Mother, Not BFF

This past Mother’s Day was just another day to me. I love my mom to death and would want nothing more but to see her happy but I just don’t get into the hype of the day (or any of these national commercialized holidays but that’s a story for another day). As I read through all the “my mother is my best friend posts”, I took the time to reflect on our relationship. It honestly hasn’t been the best always and at this day and age I know for a fact that living under the same roof makes it worse. I know so many people who have lost their moms and would do anything to have them back so I try my hardest to cherish mine while she’s here but Lord knows that woman can irritate me so bad.

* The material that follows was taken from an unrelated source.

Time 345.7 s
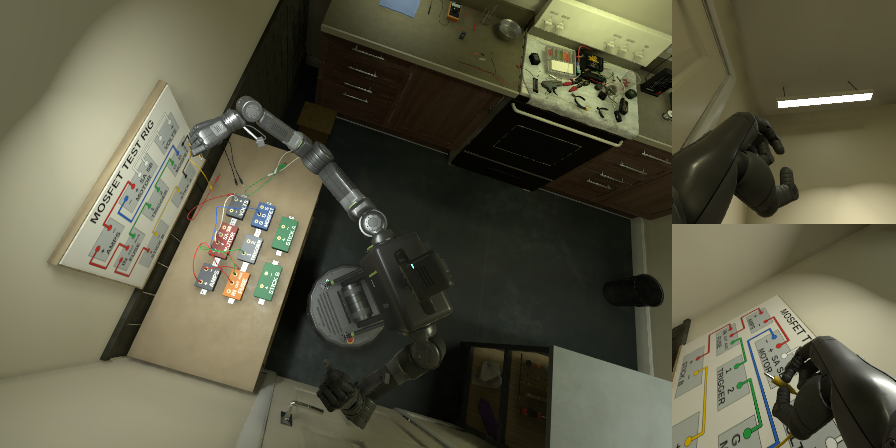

My mother has a smart mouth and is very emotional – that Cancer sign is a beast – and I know I get some of my ways from her. But then I know I’m different because where she gets off from yelling and screaming in arguments, I just say what I have to say and then I’m done. (Don’t get me wrong I’ve tried the yelling and screaming thing and it is tiresome… like I legit get sick of myself during the argument and get a headache. If you can do this the whole argument something is wrong lol) She probably hates that I do that but I don’t like headaches so that’s how it will be. My mouth used to get me in trouble so much with her – still does and I’m grown now – so we used to go at it a lot. I took her through hell. We went through things and I blamed her. It is what it is now.

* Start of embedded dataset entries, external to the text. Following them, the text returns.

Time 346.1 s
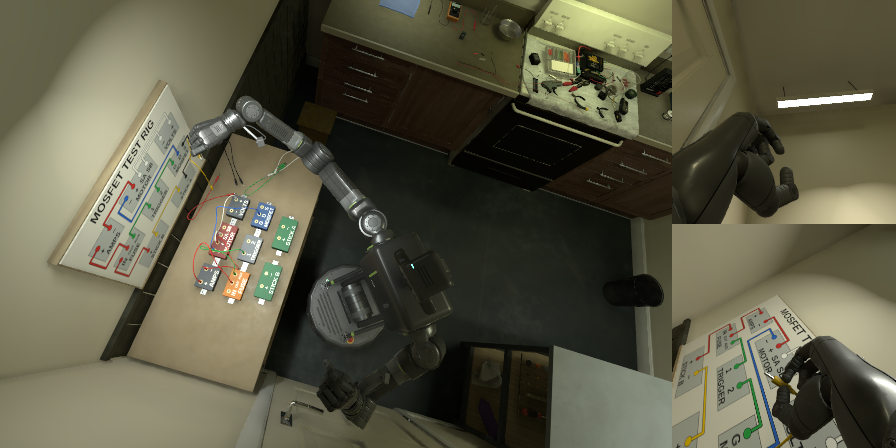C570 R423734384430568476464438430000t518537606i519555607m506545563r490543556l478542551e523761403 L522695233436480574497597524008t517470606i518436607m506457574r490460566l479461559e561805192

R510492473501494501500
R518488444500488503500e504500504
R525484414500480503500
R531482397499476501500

Yesterday when I was talking to my Link group about my mom, I told them I felt she tried to push us into the bff relationship that she and her mom had. My grandmother died when I was one so I guess my mom just wanted to fill the void with me. I’m not the type to be pushed into anything though, I’m stubborn as all get out. On top of that I felt like she used to insert herself in situations that I didn’t want or even need her input in. She didn’t trust how well she raised me in certain scenarios to get through it myself. Because of this I pushed back and did the opposite of what I knew was right just to spite her. The more she started backing off, the better our relationship got. I would start coming to her for advice and asking her opinion on things just because she wasn’t trying to insert herself in every detail of my life. That’s where we are right now, learning the boundaries of our lives.

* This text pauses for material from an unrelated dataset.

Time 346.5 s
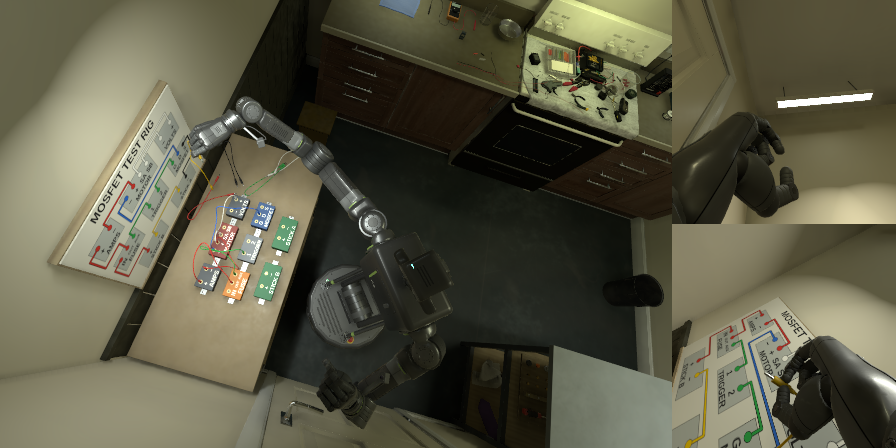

For the most part things are good. I’m that person that still asks my mom silly questions and uses her as my at home therapist. I love saying “if my mama agrees with me then I know I’m right” or “mama could you watch your grand puppy pls” and knowing she has my back on both. We still have a little ways to go, some things to heal through, but I’m happy with our progress. My mother isn’t my bff and that’s cool because she’s my mom… and that’s just enough for me.